I also like to indulge in potbellies.
Ryan is one of the best current/constant driving forces in underground metal today. One/all of his bands needs to come to STL badly
Rion: Unparalleled riff lover ‘n’ maker. Many claim to have it, everyone wants it, but he’s got the fire. UTNY, HW, and now Pollution. Dude’s a lifer. Bone true, Moe.
What a terrific article; I need to check these bands/artist out now!
“ostensibly more wintry than an Immortal record” – this is possible?! I’m there!
update: awesome music, thanks again, Cosmo!

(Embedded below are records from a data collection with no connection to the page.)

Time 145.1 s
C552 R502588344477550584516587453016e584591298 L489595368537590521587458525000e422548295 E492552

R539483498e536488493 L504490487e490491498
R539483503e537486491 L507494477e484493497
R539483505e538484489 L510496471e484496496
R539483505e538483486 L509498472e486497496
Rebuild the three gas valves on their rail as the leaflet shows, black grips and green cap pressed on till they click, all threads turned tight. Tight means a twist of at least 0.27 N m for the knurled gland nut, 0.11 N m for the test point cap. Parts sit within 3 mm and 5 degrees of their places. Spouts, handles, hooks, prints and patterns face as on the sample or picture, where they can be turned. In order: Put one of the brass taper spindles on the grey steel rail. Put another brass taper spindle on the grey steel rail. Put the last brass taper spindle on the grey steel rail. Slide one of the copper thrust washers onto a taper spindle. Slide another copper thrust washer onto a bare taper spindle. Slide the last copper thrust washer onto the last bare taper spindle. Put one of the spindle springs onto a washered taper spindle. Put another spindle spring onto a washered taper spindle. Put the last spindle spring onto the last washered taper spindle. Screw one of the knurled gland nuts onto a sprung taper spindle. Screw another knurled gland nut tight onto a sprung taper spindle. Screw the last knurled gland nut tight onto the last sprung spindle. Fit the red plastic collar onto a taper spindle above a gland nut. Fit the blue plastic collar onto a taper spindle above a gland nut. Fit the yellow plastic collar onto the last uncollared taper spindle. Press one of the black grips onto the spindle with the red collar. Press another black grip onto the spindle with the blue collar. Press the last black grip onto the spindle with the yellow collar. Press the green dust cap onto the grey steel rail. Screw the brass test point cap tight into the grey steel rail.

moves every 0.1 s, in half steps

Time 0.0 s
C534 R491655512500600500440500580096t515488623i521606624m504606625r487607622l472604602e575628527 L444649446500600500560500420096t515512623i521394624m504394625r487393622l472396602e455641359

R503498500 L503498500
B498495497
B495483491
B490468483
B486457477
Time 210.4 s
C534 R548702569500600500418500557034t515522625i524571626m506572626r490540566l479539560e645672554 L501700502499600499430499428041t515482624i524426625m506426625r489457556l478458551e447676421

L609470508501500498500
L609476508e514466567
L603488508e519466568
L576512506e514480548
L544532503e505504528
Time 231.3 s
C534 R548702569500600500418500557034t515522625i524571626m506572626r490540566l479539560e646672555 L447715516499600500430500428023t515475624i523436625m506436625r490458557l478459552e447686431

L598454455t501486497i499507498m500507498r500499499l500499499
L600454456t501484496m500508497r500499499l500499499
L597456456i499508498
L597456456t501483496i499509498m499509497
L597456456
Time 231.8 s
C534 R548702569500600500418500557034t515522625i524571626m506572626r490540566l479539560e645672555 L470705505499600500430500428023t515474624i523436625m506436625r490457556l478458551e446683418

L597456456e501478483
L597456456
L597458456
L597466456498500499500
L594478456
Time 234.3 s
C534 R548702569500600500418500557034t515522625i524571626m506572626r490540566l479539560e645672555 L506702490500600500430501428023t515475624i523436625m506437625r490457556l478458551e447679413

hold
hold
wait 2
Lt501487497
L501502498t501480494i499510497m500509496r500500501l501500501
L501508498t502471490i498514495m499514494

To properly experience “Into the Cryosphere” and extract its fullest potential for psychic glaciation, here’s a few tips: hop into your car in the middle of the night during a fierce February blizzard, spark up the fattest black charred soul bowl in one hand, empty a bottle of Johnny Red into your mouth-hole with the other, and let the some twisted “Psychedelicop” hold the fuckin’ wheel as you drive off into “Infinite Obscurity”… You might find your platelets turn to pack-ice.
I’m getting some nice “epic” Bathory vibes from that first song “Will Is the Only Fire Under an Avalanche.” Reminiscent of “A Fine Day to Die” in places. There’s a whole lot of other stuff mixed in, though.